Embedding-based retrieval (EBR) methods are widely used in modern recommender systems thanks to its simplicity and effectiveness. However, along the journey of deploying and iterating on EBR in production, we still identify some fundamental issues in existing methods. First, when dealing with large corpus of candidate items, EBR models often have difficulties in balancing the performance on distinguishing highly relevant items (positives) from both irrelevant ones (easy negatives) and from somewhat related yet not competitive ones (hard negatives).

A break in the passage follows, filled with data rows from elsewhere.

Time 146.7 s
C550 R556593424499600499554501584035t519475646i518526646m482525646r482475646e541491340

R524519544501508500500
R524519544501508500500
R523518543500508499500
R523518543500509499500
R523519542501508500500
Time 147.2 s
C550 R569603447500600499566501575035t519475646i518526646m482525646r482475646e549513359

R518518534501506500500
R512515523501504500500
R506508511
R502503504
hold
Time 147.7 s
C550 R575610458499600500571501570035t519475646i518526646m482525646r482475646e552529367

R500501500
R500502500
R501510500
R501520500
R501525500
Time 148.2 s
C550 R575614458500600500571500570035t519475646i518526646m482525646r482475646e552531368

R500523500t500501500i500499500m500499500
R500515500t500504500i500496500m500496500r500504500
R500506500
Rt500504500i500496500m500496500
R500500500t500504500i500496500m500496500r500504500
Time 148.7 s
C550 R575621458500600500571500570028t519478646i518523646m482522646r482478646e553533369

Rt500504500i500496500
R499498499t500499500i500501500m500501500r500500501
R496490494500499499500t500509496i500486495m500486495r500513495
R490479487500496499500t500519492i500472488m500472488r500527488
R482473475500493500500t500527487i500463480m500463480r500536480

Also, we have little control in the diversity and fairness of the retrieval results because of the ``greedy'' nature of nearest vector search. These issues compromise the performance of EBR methods in large-scale industrial scenarios. This paper introduces a simple and proven-in-production solution to overcome these issues. The proposed solution takes a divide-and-conquer approach: the whole set of candidate items are divided into multiple clusters and we run EBR to retrieve relevant candidates from each cluster in parallel; top candidates from each cluster are then combined by some controllable merging strategies. This approach allows our EBR models to only concentrate on discriminating positives from mostly hard negatives. It also enables further improvement from a multi-tasking learning (MTL) perspective: retrieval problems within each cluster can be regarded as individual tasks; inspired by recent successes in prompting and prefix-tuning, we propose an efficient task adaption technique further boosting the retrieval performance within each cluster with negligible overheads.